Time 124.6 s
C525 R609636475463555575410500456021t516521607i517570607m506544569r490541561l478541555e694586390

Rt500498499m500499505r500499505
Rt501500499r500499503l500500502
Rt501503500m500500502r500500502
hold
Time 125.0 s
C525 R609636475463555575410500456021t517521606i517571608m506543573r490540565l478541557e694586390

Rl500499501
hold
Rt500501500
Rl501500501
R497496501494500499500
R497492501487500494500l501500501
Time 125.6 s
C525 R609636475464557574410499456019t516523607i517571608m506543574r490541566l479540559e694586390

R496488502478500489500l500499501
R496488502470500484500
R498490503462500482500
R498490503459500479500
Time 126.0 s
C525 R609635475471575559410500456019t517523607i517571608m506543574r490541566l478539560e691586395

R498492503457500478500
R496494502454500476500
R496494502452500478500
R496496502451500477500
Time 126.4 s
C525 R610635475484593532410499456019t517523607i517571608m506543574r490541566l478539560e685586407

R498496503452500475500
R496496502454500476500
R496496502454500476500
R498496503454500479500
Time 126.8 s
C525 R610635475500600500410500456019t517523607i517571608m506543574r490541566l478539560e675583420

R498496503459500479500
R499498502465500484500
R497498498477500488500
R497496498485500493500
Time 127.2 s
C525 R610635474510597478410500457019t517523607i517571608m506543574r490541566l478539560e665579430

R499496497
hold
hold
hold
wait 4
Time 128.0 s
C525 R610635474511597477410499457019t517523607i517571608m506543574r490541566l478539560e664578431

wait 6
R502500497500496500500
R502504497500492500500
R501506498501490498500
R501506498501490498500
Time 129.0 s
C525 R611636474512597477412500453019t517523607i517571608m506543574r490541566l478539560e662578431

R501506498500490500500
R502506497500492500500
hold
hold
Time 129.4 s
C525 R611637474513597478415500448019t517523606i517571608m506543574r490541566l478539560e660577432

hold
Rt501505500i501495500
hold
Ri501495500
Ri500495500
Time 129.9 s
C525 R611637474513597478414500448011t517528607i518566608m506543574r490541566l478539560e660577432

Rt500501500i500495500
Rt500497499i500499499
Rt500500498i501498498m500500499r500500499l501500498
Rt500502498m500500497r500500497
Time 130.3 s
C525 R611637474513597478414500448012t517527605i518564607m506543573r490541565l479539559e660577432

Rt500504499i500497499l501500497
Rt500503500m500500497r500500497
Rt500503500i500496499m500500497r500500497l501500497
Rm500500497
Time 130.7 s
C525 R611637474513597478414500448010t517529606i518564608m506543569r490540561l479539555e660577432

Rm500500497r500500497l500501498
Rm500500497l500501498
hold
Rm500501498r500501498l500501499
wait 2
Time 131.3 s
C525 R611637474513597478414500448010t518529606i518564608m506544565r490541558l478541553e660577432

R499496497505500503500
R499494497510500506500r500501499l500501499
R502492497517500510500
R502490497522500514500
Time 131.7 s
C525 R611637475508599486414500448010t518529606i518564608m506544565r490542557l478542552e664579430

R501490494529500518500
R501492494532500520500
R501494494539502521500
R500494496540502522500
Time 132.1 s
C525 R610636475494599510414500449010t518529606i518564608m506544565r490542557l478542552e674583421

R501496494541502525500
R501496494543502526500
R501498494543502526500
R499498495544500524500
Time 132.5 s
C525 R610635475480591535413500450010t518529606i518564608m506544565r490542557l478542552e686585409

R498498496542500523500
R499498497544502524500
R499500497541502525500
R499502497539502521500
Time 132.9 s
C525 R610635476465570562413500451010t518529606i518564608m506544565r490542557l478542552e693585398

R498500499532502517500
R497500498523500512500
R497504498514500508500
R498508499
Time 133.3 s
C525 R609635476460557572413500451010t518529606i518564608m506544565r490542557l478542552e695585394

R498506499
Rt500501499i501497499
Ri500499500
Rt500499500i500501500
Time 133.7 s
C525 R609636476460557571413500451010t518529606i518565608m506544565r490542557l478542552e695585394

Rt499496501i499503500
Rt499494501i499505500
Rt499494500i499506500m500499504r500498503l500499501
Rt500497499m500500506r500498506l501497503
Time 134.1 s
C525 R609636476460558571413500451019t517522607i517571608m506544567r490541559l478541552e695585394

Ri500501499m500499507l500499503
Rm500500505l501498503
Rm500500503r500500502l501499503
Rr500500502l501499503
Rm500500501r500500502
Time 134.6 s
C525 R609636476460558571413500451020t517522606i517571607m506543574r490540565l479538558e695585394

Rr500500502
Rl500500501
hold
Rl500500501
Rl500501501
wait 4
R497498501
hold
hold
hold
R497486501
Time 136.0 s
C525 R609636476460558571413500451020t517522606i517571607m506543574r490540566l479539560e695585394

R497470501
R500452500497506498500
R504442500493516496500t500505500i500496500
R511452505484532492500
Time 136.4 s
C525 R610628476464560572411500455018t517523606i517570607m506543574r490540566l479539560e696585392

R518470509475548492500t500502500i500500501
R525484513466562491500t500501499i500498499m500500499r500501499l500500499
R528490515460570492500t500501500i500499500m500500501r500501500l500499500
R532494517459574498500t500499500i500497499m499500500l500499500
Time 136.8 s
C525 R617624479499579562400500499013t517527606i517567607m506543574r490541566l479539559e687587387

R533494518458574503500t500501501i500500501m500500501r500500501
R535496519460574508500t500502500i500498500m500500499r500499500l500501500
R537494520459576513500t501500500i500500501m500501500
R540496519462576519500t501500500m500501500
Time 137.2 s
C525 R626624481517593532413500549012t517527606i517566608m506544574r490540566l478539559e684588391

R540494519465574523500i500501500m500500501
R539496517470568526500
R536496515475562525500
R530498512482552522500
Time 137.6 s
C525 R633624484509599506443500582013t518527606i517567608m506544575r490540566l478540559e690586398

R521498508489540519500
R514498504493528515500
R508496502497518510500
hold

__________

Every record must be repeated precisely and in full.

Time 124.6 s
C525 R609636475463555575410500456021t516521607i517570607m506544569r490541561l478541555e694586390

Rt500498499m500499505r500499505
Rt501500499r500499503l500500502
Rt501503500m500500502r500500502
hold
Time 125.0 s
C525 R609636475463555575410500456021t517521606i517571608m506543573r490540565l478541557e694586390

Rl500499501
hold
Rt500501500
Rl501500501
R497496501494500499500
R497492501487500494500l501500501
Time 125.6 s
C525 R609636475464557574410499456019t516523607i517571608m506543574r490541566l479540559e694586390

R496488502478500489500l500499501
R496488502470500484500
R498490503462500482500
R498490503459500479500
Time 126.0 s
C525 R609635475471575559410500456019t517523607i517571608m506543574r490541566l478539560e691586395

R498492503457500478500
R496494502454500476500
R496494502452500478500
R496496502451500477500
Time 126.4 s
C525 R610635475484593532410499456019t517523607i517571608m506543574r490541566l478539560e685586407

R498496503452500475500
R496496502454500476500
R496496502454500476500
R498496503454500479500
Time 126.8 s
C525 R610635475500600500410500456019t517523607i517571608m506543574r490541566l478539560e675583420

R498496503459500479500
R499498502465500484500
R497498498477500488500
R497496498485500493500
Time 127.2 s
C525 R610635474510597478410500457019t517523607i517571608m506543574r490541566l478539560e665579430

R499496497
hold
hold
hold
wait 4
Time 128.0 s
C525 R610635474511597477410499457019t517523607i517571608m506543574r490541566l478539560e664578431

wait 6
R502500497500496500500
R502504497500492500500
R501506498501490498500
R501506498501490498500
Time 129.0 s
C525 R611636474512597477412500453019t517523607i517571608m506543574r490541566l478539560e662578431

R501506498500490500500
R502506497500492500500
hold
hold
Time 129.4 s
C525 R611637474513597478415500448019t517523606i517571608m506543574r490541566l478539560e660577432

hold
Rt501505500i501495500
hold
Ri501495500
Ri500495500
Time 129.9 s
C525 R611637474513597478414500448011t517528607i518566608m506543574r490541566l478539560e660577432

Rt500501500i500495500
Rt500497499i500499499
Rt500500498i501498498m500500499r500500499l501500498
Rt500502498m500500497r500500497
Time 130.3 s
C525 R611637474513597478414500448012t517527605i518564607m506543573r490541565l479539559e660577432

Rt500504499i500497499l501500497
Rt500503500m500500497r500500497
Rt500503500i500496499m500500497r500500497l501500497
Rm500500497
Time 130.7 s
C525 R611637474513597478414500448010t517529606i518564608m506543569r490540561l479539555e660577432

Rm500500497r500500497l500501498
Rm500500497l500501498
hold
Rm500501498r500501498l500501499
wait 2
Time 131.3 s
C525 R611637474513597478414500448010t518529606i518564608m506544565r490541558l478541553e660577432

R499496497505500503500
R499494497510500506500r500501499l500501499
R502492497517500510500
R502490497522500514500
Time 131.7 s
C525 R611637475508599486414500448010t518529606i518564608m506544565r490542557l478542552e664579430

R501490494529500518500
R501492494532500520500
R501494494539502521500
R500494496540502522500
Time 132.1 s
C525 R610636475494599510414500449010t518529606i518564608m506544565r490542557l478542552e674583421

R501496494541502525500
R501496494543502526500
R501498494543502526500
R499498495544500524500
Time 132.5 s
C525 R610635475480591535413500450010t518529606i518564608m506544565r490542557l478542552e686585409

R498498496542500523500
R499498497544502524500
R499500497541502525500
R499502497539502521500
Time 132.9 s
C525 R610635476465570562413500451010t518529606i518564608m506544565r490542557l478542552e693585398

R498500499532502517500
R497500498523500512500
R497504498514500508500
R498508499
Time 133.3 s
C525 R609635476460557572413500451010t518529606i518564608m506544565r490542557l478542552e695585394

R498506499
Rt500501499i501497499
Ri500499500
Rt500499500i500501500
Time 133.7 s
C525 R609636476460557571413500451010t518529606i518565608m506544565r490542557l478542552e695585394

Rt499496501i499503500
Rt499494501i499505500
Rt499494500i499506500m500499504r500498503l500499501
Rt500497499m500500506r500498506l501497503
Time 134.1 s
C525 R609636476460558571413500451019t517522607i517571608m506544567r490541559l478541552e695585394

Ri500501499m500499507l500499503
Rm500500505l501498503
Rm500500503r500500502l501499503
Rr500500502l501499503
Rm500500501r500500502
Time 134.6 s
C525 R609636476460558571413500451020t517522606i517571607m506543574r490540565l479538558e695585394

Rr500500502
Rl500500501
hold
Rl500500501
Rl500501501
wait 4
R497498501
hold
hold
hold
R497486501
Time 136.0 s
C525 R609636476460558571413500451020t517522606i517571607m506543574r490540566l479539560e695585394

R497470501
R500452500497506498500
R504442500493516496500t500505500i500496500
R511452505484532492500
Time 136.4 s
C525 R610628476464560572411500455018t517523606i517570607m506543574r490540566l479539560e696585392

R518470509475548492500t500502500i500500501
R525484513466562491500t500501499i500498499m500500499r500501499l500500499
R528490515460570492500t500501500i500499500m500500501r500501500l500499500
R532494517459574498500t500499500i500497499m499500500l500499500
Time 136.8 s
C525 R617624479499579562400500499013t517527606i517567607m506543574r490541566l479539559e687587387

R533494518458574503500t500501501i500500501m500500501r500500501
R535496519460574508500t500502500i500498500m500500499r500499500l500501500
R537494520459576513500t501500500i500500501m500501500
R540496519462576519500t501500500m500501500
Time 137.2 s
C525 R626624481517593532413500549012t517527606i517566608m506544574r490540566l478539559e684588391

R540494519465574523500i500501500m500500501
R539496517470568526500
R536496515475562525500
R530498512482552522500
Time 137.6 s
C525 R633624484509599506443500582013t518527606i517567608m506544575r490540566l478540559e690586398

R521498508489540519500
R514498504493528515500
R508496502497518510500
hold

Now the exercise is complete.